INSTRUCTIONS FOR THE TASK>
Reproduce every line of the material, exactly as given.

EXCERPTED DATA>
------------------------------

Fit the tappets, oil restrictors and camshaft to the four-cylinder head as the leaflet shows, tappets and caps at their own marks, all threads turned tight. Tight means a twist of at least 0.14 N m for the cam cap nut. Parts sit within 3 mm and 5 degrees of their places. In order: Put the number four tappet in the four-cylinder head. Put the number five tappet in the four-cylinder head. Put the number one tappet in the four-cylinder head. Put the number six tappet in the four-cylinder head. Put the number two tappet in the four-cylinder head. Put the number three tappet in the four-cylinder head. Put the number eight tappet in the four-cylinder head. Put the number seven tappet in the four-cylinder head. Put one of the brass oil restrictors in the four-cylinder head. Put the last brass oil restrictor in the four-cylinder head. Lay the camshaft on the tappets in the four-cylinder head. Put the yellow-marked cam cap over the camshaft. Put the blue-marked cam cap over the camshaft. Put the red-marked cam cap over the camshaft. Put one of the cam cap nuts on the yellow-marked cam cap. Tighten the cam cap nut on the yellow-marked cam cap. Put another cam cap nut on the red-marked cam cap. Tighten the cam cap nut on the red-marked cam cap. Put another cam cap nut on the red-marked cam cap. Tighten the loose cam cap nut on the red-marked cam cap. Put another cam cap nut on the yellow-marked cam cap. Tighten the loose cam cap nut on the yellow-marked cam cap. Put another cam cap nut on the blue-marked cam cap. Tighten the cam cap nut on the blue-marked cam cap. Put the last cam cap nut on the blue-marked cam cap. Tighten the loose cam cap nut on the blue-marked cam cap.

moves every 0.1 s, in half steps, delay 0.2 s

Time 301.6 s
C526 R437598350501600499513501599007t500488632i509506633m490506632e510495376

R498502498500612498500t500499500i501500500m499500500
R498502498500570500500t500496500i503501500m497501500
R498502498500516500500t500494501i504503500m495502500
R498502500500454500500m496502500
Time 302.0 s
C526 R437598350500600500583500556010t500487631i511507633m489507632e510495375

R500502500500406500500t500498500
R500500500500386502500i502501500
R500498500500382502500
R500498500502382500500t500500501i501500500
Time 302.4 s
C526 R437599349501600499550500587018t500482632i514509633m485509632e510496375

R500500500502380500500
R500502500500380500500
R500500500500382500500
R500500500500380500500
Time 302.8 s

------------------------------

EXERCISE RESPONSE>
Fit the tappets, oil restrictors and camshaft to the four-cylinder head as the leaflet shows, tappets and caps at their own marks, all threads turned tight. Tight means a twist of at least 0.14 N m for the cam cap nut. Parts sit within 3 mm and 5 degrees of their places. In order: Put the number four tappet in the four-cylinder head. Put the number five tappet in the four-cylinder head. Put the number one tappet in the four-cylinder head. Put the number six tappet in the four-cylinder head. Put the number two tappet in the four-cylinder head. Put the number three tappet in the four-cylinder head. Put the number eight tappet in the four-cylinder head. Put the number seven tappet in the four-cylinder head. Put one of the brass oil restrictors in the four-cylinder head. Put the last brass oil restrictor in the four-cylinder head. Lay the camshaft on the tappets in the four-cylinder head. Put the yellow-marked cam cap over the camshaft. Put the blue-marked cam cap over the camshaft. Put the red-marked cam cap over the camshaft. Put one of the cam cap nuts on the yellow-marked cam cap. Tighten the cam cap nut on the yellow-marked cam cap. Put another cam cap nut on the red-marked cam cap. Tighten the cam cap nut on the red-marked cam cap. Put another cam cap nut on the red-marked cam cap. Tighten the loose cam cap nut on the red-marked cam cap. Put another cam cap nut on the yellow-marked cam cap. Tighten the loose cam cap nut on the yellow-marked cam cap. Put another cam cap nut on the blue-marked cam cap. Tighten the cam cap nut on the blue-marked cam cap. Put the last cam cap nut on the blue-marked cam cap. Tighten the loose cam cap nut on the blue-marked cam cap.

moves every 0.1 s, in half steps, delay 0.2 s

Time 301.6 s
C526 R437598350501600499513501599007t500488632i509506633m490506632e510495376

R498502498500612498500t500499500i501500500m499500500
R498502498500570500500t500496500i503501500m497501500
R498502498500516500500t500494501i504503500m495502500
R498502500500454500500m496502500
Time 302.0 s
C526 R437598350500600500583500556010t500487631i511507633m489507632e510495375

R500502500500406500500t500498500
R500500500500386502500i502501500
R500498500500382502500
R500498500502382500500t500500501i501500500
Time 302.4 s
C526 R437599349501600499550500587018t500482632i514509633m485509632e510496375

R500500500502380500500
R500502500500380500500
R500500500500382500500
R500500500500380500500
Time 302.8 s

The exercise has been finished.